Reading a Unicode File (C++)?
I’m creating a problem getting my plan to effectively read any Unicode track.What I am just doing will be opening a unicode document in binary mode and reading it with the getline job.For most cases this has worked with luck.
Even so, getline would seem to solely read upwards until the idea finds the ascii newline nature 0x0a.Because it may not be looking for just a unicode endline (0x000a) it is going to sometimes prevent where it’s actually not supposed to be able to.
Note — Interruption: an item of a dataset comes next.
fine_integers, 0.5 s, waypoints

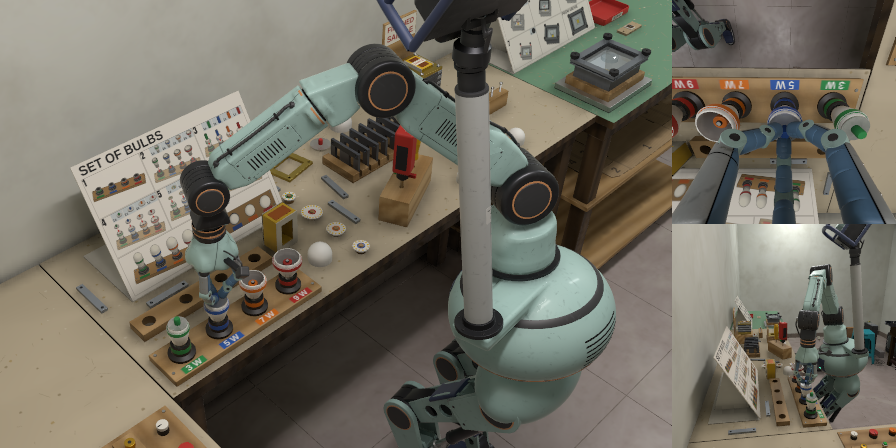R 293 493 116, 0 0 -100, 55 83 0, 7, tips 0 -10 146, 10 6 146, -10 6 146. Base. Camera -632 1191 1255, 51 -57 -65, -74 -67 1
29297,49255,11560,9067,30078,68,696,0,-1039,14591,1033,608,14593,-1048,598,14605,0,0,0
For example:the Far east character is usually represented inside hex since 0x0a4e, so as an alternative to reading the character it can interpret the very first half regarding it as a newline.
How might I go about fixing this challenge.
Sounds like your computer data is in true UTF-16.Unlike the greater common UTF-8, which often C++ can easily handle along with wchar_t/wifstream/wstring/wcout plus related characteristics, only the recent C++ compilers handle UTF-16, given it was added to the different language common only lately.
If you are compiler is new more than enough, you can easily use
a sexually transmitted disease::basic_ifstream file(“test.txt”); // not necessarily binary mode
a sexually transmitted disease::basic_string series;
getline(file, series, u’\n’);
analyze:
https://ideone.com/IZ2nc
If you don’t have char16_t support yet, then you need to use some sort of third-party catalogue, the most popular is ICU coming from
http://icu-project.org/
Should you prefer to help read the file around binary function and deal with each byte singularly, then, obviously, you can not use getline().Subsequent this strategy, I might read your whole file, inside binary manner, into some sort of byte string and use std::string’s functions to find the two-byte endline substring or just run the loop reading right two-byte range:while( document.read(data, 2) ) // examination if data contains 0x0a as well as do whatever it is advisable to do.
Leave a Reply
You must be logged in to post a comment.